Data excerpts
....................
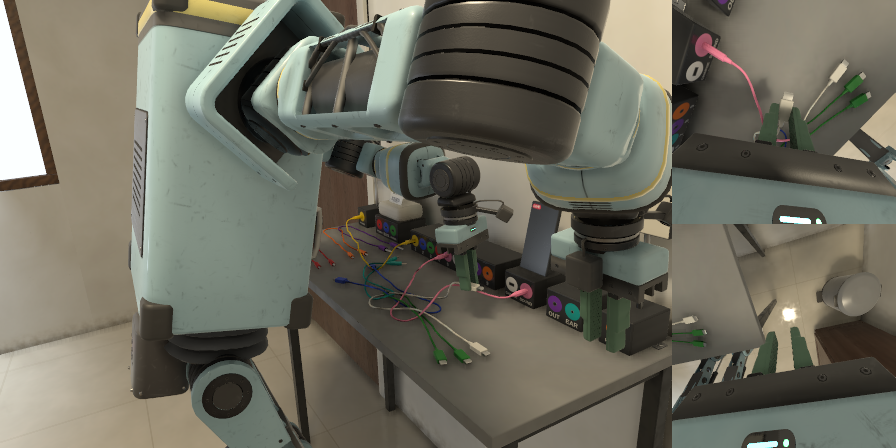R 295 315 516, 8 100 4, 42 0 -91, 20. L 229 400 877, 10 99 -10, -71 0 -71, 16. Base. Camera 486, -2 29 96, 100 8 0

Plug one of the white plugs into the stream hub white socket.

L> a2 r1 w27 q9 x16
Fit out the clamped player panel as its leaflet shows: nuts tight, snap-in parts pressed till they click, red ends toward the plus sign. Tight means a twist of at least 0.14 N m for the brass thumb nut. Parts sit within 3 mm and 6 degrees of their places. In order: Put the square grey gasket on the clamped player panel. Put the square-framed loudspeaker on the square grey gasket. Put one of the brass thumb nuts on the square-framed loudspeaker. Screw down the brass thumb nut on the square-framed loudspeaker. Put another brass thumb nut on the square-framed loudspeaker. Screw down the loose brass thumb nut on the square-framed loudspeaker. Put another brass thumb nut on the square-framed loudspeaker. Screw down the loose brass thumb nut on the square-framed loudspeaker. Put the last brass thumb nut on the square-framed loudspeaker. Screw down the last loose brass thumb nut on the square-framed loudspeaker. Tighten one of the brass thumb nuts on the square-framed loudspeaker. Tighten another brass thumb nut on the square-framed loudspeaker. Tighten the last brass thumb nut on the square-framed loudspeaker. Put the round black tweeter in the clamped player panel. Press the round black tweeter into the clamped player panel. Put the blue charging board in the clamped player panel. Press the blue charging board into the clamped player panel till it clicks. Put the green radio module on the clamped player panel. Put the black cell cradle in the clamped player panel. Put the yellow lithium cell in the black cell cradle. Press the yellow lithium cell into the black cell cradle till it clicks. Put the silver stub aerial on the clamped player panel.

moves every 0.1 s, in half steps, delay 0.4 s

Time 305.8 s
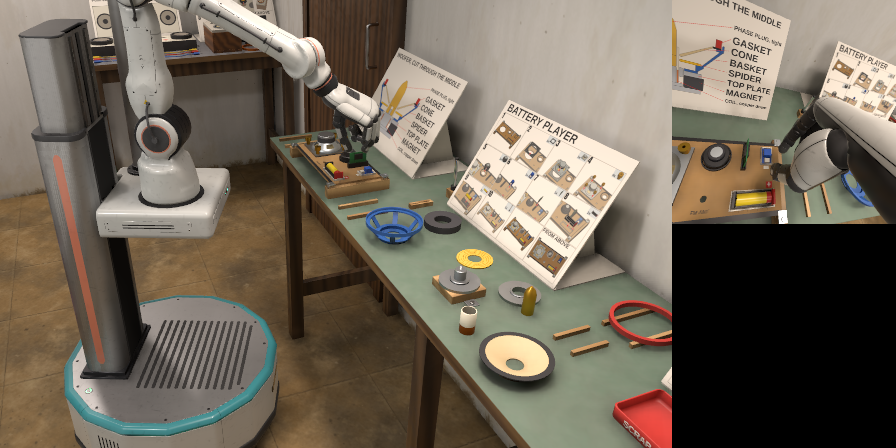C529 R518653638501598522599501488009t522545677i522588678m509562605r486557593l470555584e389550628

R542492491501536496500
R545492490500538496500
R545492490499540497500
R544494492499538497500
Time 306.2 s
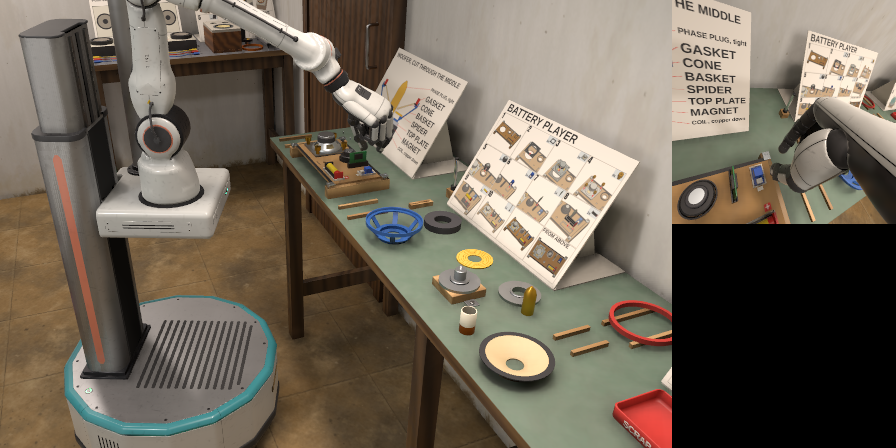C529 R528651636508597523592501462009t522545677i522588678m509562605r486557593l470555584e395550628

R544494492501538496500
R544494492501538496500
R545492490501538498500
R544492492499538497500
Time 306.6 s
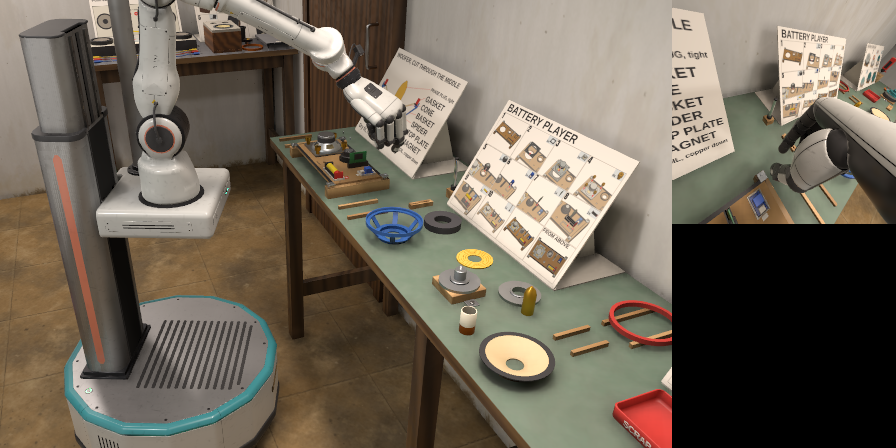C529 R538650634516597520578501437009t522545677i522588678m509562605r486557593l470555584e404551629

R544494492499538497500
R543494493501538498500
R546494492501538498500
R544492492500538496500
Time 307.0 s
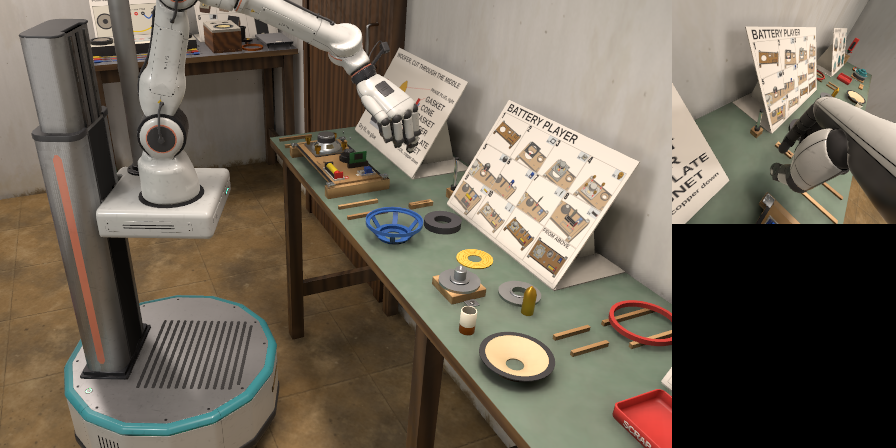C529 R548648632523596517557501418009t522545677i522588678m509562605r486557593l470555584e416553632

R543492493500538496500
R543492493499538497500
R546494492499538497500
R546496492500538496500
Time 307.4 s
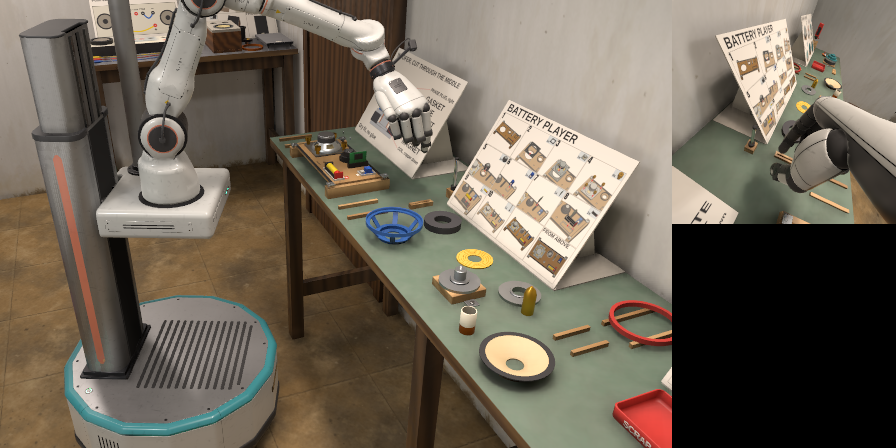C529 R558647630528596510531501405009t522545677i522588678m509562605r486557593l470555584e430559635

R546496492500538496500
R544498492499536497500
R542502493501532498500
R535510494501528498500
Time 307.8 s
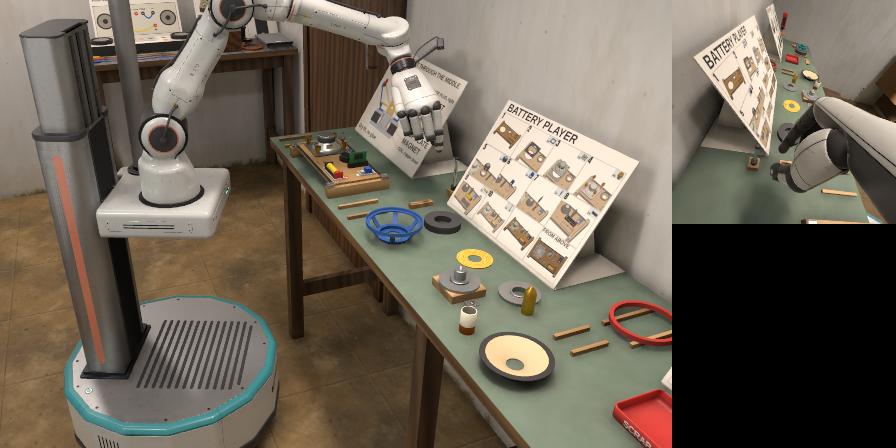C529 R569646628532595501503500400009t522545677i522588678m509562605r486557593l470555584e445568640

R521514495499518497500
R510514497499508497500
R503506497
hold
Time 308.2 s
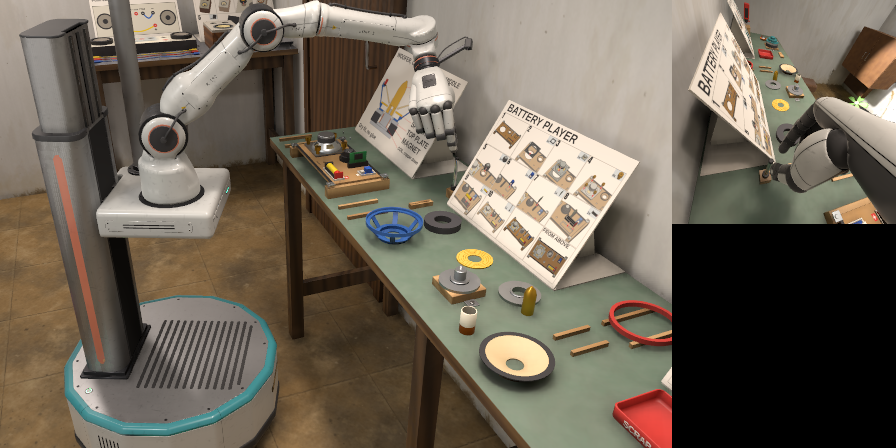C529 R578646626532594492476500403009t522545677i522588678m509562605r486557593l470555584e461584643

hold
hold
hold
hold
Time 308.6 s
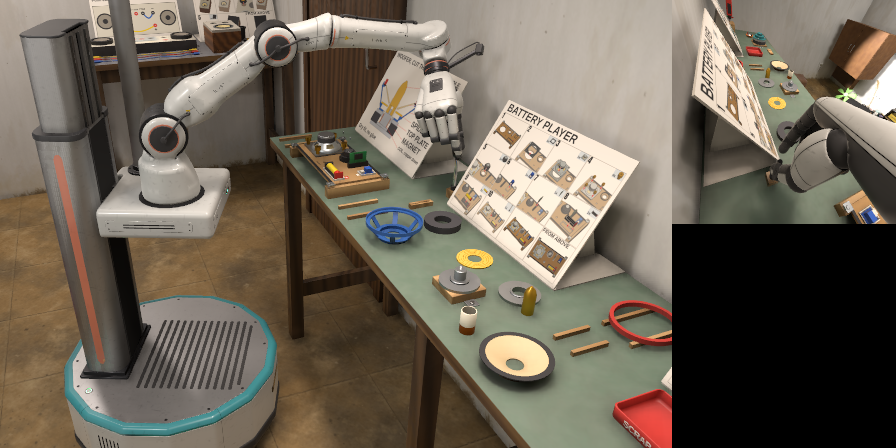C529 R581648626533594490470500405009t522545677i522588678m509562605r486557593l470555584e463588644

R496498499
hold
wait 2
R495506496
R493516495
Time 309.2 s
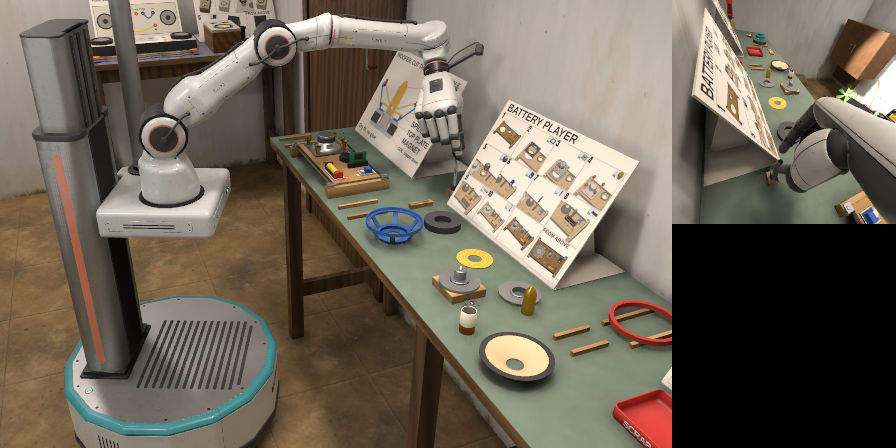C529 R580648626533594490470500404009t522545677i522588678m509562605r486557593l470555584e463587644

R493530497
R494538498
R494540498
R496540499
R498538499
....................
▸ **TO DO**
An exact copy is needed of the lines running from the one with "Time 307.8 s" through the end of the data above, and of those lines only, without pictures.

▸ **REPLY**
Time 307.8 s
C529 R569646628532595501503500400009t522545677i522588678m509562605r486557593l470555584e445568640

R521514495499518497500
R510514497499508497500
R503506497
hold
Time 308.2 s
C529 R578646626532594492476500403009t522545677i522588678m509562605r486557593l470555584e461584643

hold
hold
hold
hold
Time 308.6 s
C529 R581648626533594490470500405009t522545677i522588678m509562605r486557593l470555584e463588644

R496498499
hold
wait 2
R495506496
R493516495
Time 309.2 s
C529 R580648626533594490470500404009t522545677i522588678m509562605r486557593l470555584e463587644

R493530497
R494538498
R494540498
R496540499
R498538499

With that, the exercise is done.